Однако это был уже другой Чехов. Путешествовавший с ним вместе по Италии в 1901 г. Ковалевский вспоминал о бессонной ночи в вагоне поезда «Флоренция — Рим»: «Нам обоим не спалось. Мы разговорились о своих планах и надеждах. «Мне трудно, — сказал он, — задаться мыслью о какой-нибудь продолжительной работе. Как врач, я знаю, что жизнь моя будет коротка». Чехов, в молодости столь жизнерадостный, заражавший своим смехом читателей «Русского курьера», в котором печатались его мелкие рассказы, под влиянием болезни становился все более и более сосредоточенным, но не мрачным. Он без страха смотрел в будущее и не жаловался на свою судьбу, считая ее неотвратимой».

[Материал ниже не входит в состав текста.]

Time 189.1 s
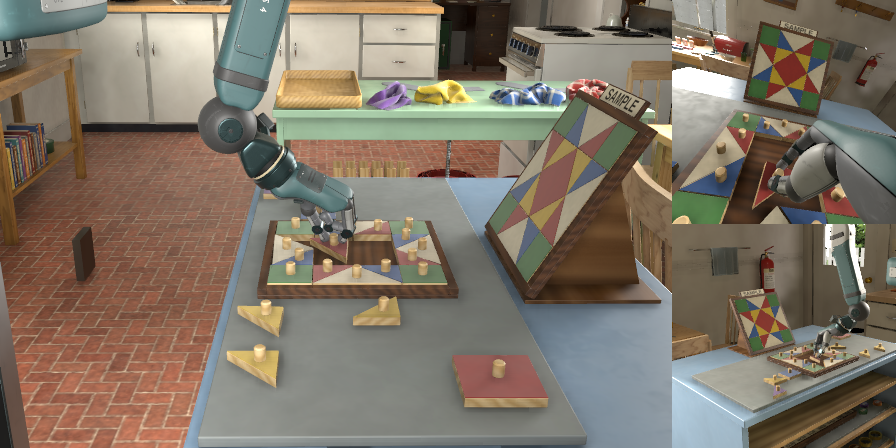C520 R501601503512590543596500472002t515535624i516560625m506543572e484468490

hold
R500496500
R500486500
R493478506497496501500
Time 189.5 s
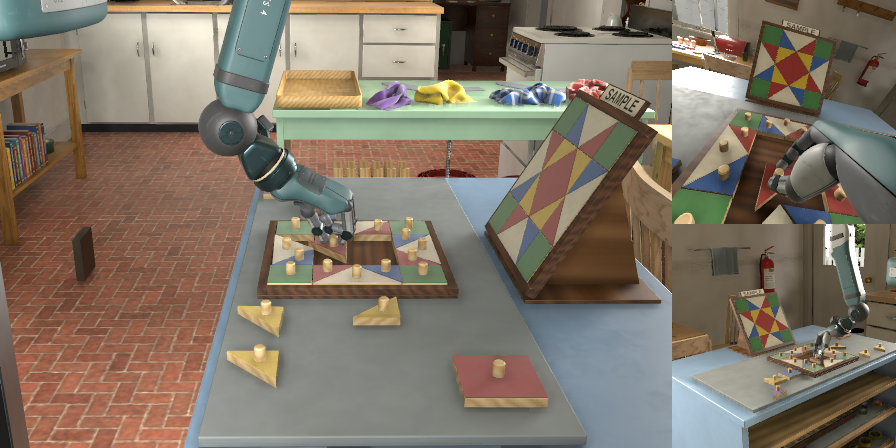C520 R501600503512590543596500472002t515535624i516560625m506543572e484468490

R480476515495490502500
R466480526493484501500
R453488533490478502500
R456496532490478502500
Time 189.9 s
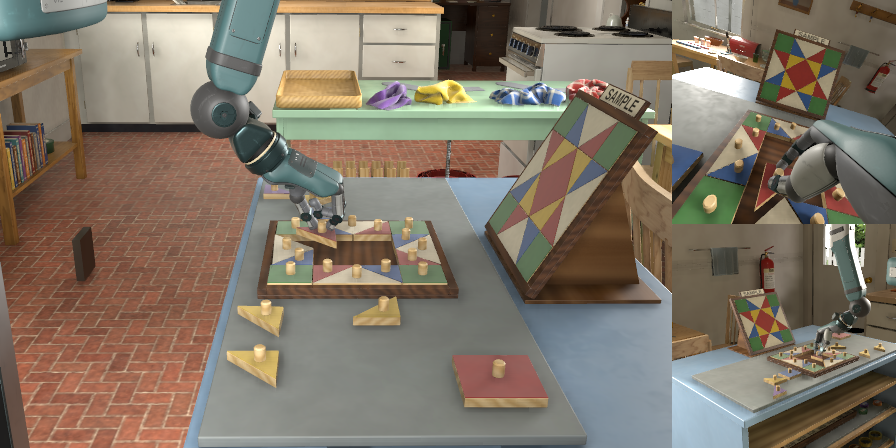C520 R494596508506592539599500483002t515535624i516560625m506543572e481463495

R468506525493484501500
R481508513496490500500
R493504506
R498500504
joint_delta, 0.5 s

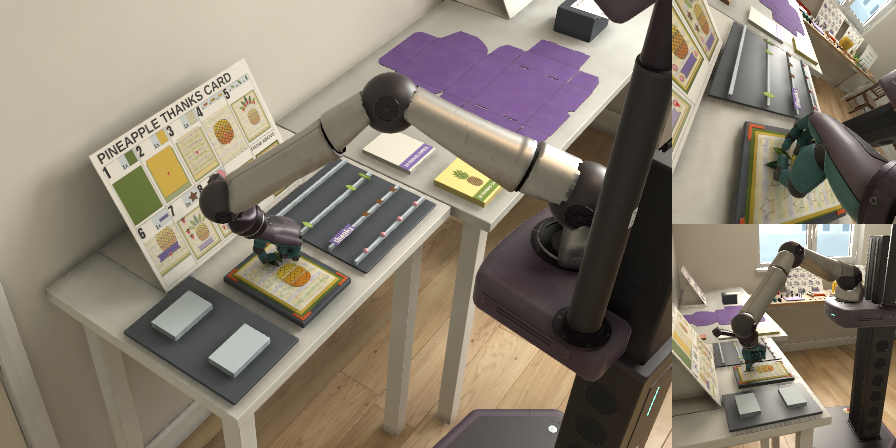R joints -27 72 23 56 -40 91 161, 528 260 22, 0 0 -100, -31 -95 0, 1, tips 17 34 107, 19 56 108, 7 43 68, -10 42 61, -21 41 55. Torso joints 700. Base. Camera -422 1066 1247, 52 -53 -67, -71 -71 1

Несмотря на точное знание о собственном состоянии, в своих последних письмах родственникам и друзьям смертельно больной Чехов несколько раз упоминал о том, что хочет отправиться на лечение в Италию, в городок Нерви под Генуей. Это была «последняя Италия», о которой Чехов думал и мечтал...
В 2004 г. во время международной конференции «Душа мира и мир Чехова», посвященной 100-летию смерти Чехова, в память о Чехове лицеисты Генуи посадили вишневые деревца в Садах Нерви.